On the issue of pay in banks, it is important to state that in many ways it is a separate issue. If one were to cut pay in banks, which many would like to see, it would not necessarily mean one would change banking practice in this country. We must do two things. First, make sure that the demands we make of bankers in this country at a senior level are appropriate to the conditions in which we find ourselves. That is why the Government has not broken the cap it set on bank salaries – unlike the previous Government. There has been much coverage in newspapers on the CEO of Bank of Ireland whose contract was put in place in 2009 when a cap did not apply. Since we took office we applied a cap of €500,000 and will continue to do so.

In recent weeks the Government has also made a clear statement to the pillar banks that we want to see a reduction in the salary costs within the banks of between 6% and 10%. We look forward to proposals in that regard from the banks concerned. I assume senior management in those banks will lead by example on any cuts that will apply in the months ahead.

The Minister suggested that I must be joking. It is not a joke. I deal with people on a daily basis whose lives have been destroyed-----

-----by the banks. Families and businesses are affected. People have taken their lives because of the banks. The Minister completely avoided the question I asked. I expect that everyone in the House would agree with my call - even members of the Labour Party - for legislation to deal once and for all with how the banks are treating this Parliament with contempt. Will the Government put the question to the people of this country in a referendum if it cannot introduce legislation?
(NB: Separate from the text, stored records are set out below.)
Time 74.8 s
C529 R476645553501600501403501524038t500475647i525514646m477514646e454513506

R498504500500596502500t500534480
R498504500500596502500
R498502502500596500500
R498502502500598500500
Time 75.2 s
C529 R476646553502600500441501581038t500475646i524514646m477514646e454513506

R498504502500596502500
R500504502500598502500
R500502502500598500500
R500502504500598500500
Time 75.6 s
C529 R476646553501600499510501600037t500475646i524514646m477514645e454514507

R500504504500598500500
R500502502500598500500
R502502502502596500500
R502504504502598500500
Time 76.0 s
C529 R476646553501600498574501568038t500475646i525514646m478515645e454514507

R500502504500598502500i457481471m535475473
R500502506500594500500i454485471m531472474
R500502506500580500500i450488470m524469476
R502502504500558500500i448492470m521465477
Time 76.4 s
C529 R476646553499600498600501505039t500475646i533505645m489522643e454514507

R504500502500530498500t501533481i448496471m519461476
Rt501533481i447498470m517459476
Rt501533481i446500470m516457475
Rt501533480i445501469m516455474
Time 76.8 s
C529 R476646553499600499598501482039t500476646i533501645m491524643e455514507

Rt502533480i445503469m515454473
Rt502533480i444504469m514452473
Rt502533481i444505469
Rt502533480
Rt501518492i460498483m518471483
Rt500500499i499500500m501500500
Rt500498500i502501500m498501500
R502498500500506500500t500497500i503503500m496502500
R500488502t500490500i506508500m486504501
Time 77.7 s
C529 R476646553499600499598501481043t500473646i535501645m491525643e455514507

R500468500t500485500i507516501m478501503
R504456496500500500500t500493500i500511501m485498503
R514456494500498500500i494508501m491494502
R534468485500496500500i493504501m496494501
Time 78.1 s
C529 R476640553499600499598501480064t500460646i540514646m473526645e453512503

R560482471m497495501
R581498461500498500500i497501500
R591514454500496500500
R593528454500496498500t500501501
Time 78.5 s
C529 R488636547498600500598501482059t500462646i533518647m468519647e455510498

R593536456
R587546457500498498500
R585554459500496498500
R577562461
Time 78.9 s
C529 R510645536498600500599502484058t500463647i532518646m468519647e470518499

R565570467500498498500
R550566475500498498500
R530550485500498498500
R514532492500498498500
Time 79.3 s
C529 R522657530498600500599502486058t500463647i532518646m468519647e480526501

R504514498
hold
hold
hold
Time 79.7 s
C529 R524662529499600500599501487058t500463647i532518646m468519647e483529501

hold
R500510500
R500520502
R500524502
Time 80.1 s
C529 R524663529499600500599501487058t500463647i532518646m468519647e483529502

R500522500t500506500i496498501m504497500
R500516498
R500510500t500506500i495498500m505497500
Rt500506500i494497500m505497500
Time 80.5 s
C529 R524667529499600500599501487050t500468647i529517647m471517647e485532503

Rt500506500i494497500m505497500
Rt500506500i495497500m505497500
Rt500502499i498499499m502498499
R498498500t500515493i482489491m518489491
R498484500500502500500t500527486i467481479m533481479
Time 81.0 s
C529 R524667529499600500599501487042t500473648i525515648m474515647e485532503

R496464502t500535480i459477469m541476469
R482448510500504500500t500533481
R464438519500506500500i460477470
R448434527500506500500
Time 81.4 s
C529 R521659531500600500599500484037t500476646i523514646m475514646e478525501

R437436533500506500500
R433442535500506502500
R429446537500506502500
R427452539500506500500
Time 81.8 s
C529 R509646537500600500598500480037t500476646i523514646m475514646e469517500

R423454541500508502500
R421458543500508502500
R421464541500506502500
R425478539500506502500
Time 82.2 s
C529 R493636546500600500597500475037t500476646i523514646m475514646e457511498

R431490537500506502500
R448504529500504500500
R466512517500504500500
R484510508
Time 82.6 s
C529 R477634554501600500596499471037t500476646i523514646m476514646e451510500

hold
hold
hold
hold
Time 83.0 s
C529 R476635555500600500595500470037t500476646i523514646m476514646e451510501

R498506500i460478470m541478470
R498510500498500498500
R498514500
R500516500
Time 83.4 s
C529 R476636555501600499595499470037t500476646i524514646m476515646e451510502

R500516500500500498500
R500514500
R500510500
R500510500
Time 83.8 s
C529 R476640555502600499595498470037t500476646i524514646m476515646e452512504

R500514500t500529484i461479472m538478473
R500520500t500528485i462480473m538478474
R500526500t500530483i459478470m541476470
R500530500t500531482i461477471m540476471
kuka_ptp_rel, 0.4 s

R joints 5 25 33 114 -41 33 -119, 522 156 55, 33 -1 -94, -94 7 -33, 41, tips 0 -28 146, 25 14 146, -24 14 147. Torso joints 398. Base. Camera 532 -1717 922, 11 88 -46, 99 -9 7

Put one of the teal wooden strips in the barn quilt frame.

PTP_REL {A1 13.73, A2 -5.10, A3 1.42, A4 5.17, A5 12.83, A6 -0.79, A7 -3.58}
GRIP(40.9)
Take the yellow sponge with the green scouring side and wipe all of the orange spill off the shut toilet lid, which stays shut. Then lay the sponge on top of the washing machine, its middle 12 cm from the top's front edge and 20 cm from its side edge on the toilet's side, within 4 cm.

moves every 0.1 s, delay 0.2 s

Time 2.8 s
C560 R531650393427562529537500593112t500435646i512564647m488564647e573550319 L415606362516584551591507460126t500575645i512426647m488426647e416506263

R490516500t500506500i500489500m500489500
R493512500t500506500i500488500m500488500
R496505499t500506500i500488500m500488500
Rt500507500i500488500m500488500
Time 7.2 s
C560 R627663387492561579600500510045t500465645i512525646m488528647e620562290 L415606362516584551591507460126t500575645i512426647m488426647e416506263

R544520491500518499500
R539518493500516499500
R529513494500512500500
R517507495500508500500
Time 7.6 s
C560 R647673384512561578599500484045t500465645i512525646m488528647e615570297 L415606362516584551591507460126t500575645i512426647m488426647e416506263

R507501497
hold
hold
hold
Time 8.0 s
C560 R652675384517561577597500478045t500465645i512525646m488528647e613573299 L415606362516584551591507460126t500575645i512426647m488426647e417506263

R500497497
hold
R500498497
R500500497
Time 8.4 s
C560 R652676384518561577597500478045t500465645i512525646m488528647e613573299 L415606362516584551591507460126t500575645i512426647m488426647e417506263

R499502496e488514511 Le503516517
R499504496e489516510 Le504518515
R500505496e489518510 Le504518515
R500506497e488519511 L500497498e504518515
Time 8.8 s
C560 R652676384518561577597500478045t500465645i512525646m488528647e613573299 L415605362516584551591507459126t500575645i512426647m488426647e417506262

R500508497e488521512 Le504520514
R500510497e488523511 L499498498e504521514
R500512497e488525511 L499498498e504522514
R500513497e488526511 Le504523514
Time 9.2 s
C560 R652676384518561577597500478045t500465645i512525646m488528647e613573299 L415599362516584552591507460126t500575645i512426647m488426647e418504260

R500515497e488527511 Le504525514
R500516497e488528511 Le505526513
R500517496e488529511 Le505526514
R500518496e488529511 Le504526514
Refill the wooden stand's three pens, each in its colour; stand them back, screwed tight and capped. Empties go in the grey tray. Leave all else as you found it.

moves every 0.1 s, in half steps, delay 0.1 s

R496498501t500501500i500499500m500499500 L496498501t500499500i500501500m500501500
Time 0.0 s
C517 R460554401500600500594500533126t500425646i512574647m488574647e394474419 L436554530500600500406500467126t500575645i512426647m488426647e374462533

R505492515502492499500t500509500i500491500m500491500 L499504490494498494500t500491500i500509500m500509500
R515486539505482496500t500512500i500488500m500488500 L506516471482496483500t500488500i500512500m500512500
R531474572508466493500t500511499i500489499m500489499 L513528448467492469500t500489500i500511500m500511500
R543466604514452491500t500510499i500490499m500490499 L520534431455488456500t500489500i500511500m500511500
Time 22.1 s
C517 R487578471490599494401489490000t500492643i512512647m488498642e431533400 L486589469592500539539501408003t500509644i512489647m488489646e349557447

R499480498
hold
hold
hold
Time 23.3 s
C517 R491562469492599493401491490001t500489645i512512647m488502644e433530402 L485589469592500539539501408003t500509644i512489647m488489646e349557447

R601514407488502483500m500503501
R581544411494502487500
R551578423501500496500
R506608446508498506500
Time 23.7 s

The Government should check the position with the Attorney General.

Will the Government, for once and for all, deal with what the banks are doing to people? That is all I am asking. Will the Minister give me a simple "Yes" or "No" rather than a long-winded answer about this and that? Will the Government introduce legislation or offer a referendum to the people if legislation cannot be introduced to reduce the salaries of bankers? What the Government could sensibly do is reduce their salaries and pensions and let the banks go to court. All of the people in Ireland would support the Government in that.

There are two separate issues here. One relates to businesses under pressure and the other to pay levels in banks. We have just had a review of pay levels in banks and actually, for what it is worth---

The banks are walking all over the Government.

Deputy, please.

If Deputy Halligan does not want to hear my ---

They are walking all over everybody. A woman called to my office this morning at 8 a.m.-----

(Interruptions).

Deputy Halligan, please cool down and show some respect.

The bank are trying to take her house from her. I am upset because of the cases I am hearing about every day.

The Deputy may be upset but he must allow the Minister to reply.

The banks are walking all over us. Enough is enough.

Thank you, Deputy. You have had your say. Please allow the Minister to reply.

I will reply to the specific question that was asked. My view and that of the Government is that it is not possible to legislate essentially to undo or reverse contracts that have been signed. That is the position with regard to the CEO of Bank of Ireland. Instead, we have asked the banks to come forward with proposals that will reduce salary levels within banks by between 6% and 10%.

We expect that we will get a detailed proposal on that from the banks in the not-too-distant future.

Not according to a report in today's edition of The Irish Times.